As we all know by now, the New York State budget, released on April 1st, launched a major new traffic reduction policy, and a potential source of desperately-needed funds for modernizing the ancient NYC subway system. Congestion pricing, a system that charges a fee for cars entering the city center (in this case Manhattan below 60th street), during peak hours, has been at the fringes of policy discussion in New York City for over a decade, is now officially on the table.
While most cite the political pressure to fix the subway as a key motivator for taking this step, there is also the push of increasing traffic congestion. New York City traffic speeds have lowered year over year since 2010, and TNCs such as Uber and Lyft have crowded urban streets to their breaking point in cities all over the world. US cities including Seattle, Portland, and Philadelphia are contending with overwhelming car traffic, and need new revenue streams to pay for much-needed extensions and upgrades to their public transport systems. On a much larger scale, the conversation is gaining momentum in Mumbai, India, one of the world’s largest cities, with some of the worst air quality.
The New York State Assembly’s response is a hopeful one, and implementing congestion pricing is the right step to take. The policy, and what it will accomplish, is still far from certain. There is already pressure from local politicians and interest groups for exemptions and for a cut of the revenue, and the next year will show us just how far the political winds have shifted from Mayor Bloomberg’s ill-fated push more than 10 years ago.
Let’s talk about road pricing
Congestion pricing is one of the options on the menu of road pricing, along with tolling and parking fees, that cities often use to manage traffic and fund transport work. It is politically risky and there is often backlash, particularly in American cities where car drivers are often oblivious to the amount of subsidies they receive from taxpayers. Drivers see it as an unfair tax on something they expect to be free, and businesses often fear that they will have fewer customers if there are costs to driving and parking in their neighborhoods.
Does “taxing” the road lead to fewer cars? Do businesses suffer if driving is priced? The cities of London, Stockholm, and Singapore, which have had congestion pricing implemented for as long as New York has been fighting it, give us the answers: mostly yes. Despite initial political opposition, people quickly changed their tune after implementation. There is less traffic, enabling road and parking spaces to be used for more essential uses funded by these fees, such as public transit, housing and public space, making for a much faster trip within the city, regardless of mode. Time after time, we’ve seen that businesses in the city center have more customers with increased foot traffic than they ever could with free parking.
The cost of traffic
An argument that often gets lost in the conversation, particularly in New York, about congestion pricing is fairness of the transportation and transit. Consider the subway, which moves well over five million people per day. Like every transit and infrastructure system, its heavily subsidized with taxes, but there is still a cost to each individual every time they use it. If people have to pay to ride the subway, why are roads treated as free? Why are roads exempted from fees imposed on other forms of transportation?

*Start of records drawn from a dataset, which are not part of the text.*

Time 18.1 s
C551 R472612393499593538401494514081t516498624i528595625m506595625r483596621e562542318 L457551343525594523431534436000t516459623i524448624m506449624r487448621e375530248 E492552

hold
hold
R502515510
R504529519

Anyone who has been stuck in a traffic jam, on a bus in mixed traffic, or their own car, knows the frustration of sitting helplessly waiting for the wheels to turn. But there are also major, long term human and economic costs of gridlock, even if you’re fortunate enough not to have to deal with it. Freight, with increasing Amazon-and-co demand for delivery vehicles, increasingly clog roadways, cycle lanes, and block bus stops and dedicated lanes and entryways as trucks double park. Emissions from the transportation sector are especially toxic and huge contributors to poor air quality and climate change.

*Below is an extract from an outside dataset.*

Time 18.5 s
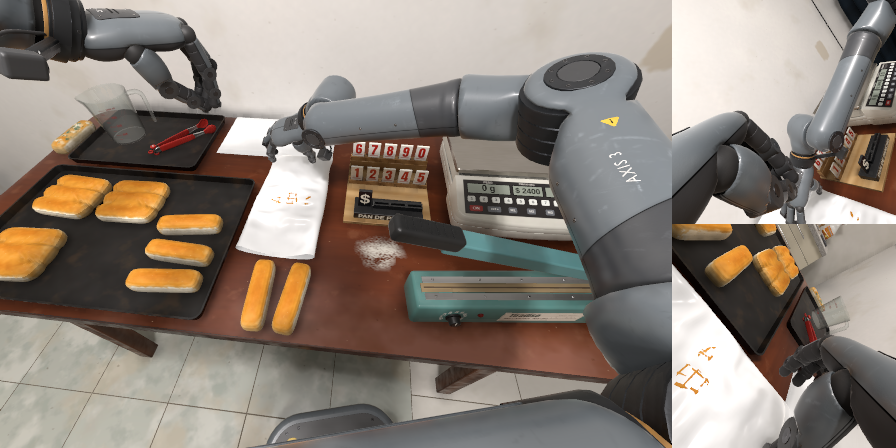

These are real costs, in the forms of infrastructure damage, public health, lost productivity time, and stress. We are still a long way from equity on our streets, but putting even a small part of this cost on those who are most directly responsible – private car owners – would be a massive step in the right direction.

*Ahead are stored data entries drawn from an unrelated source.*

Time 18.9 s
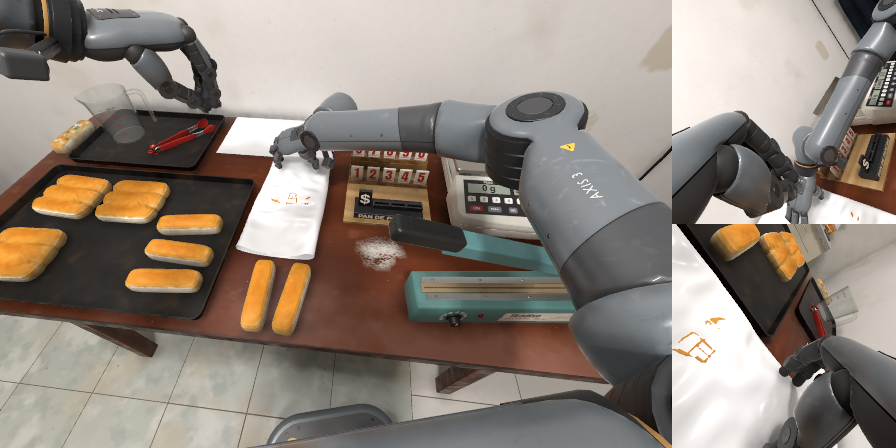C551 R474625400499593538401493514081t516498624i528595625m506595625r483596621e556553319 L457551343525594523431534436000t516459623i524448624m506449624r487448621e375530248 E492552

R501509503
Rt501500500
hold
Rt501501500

Including congestion pricing in the budget is the right first step to fixing the growing crisis of road safety, health, access to the city that is the car-dominated culture of both US and cities around the world. ITDP US Director Michael Kodransky, explained, “The implementation details will be important to watch. Only a handful of cities have ever done it. Cities like Boston, recently named by INRIX as the most congested in the US, may rethink pursuing it while their peers on both coasts charge ahead. What New York does may lead to a watershed moment for public acceptance of such strategies, not just in the US but around the world.” If the State Assembly can implement the pricing fairly, use it wisely, and prevent excessive loopholes, this step could become a major shift, that could fundamentally change cities for the better.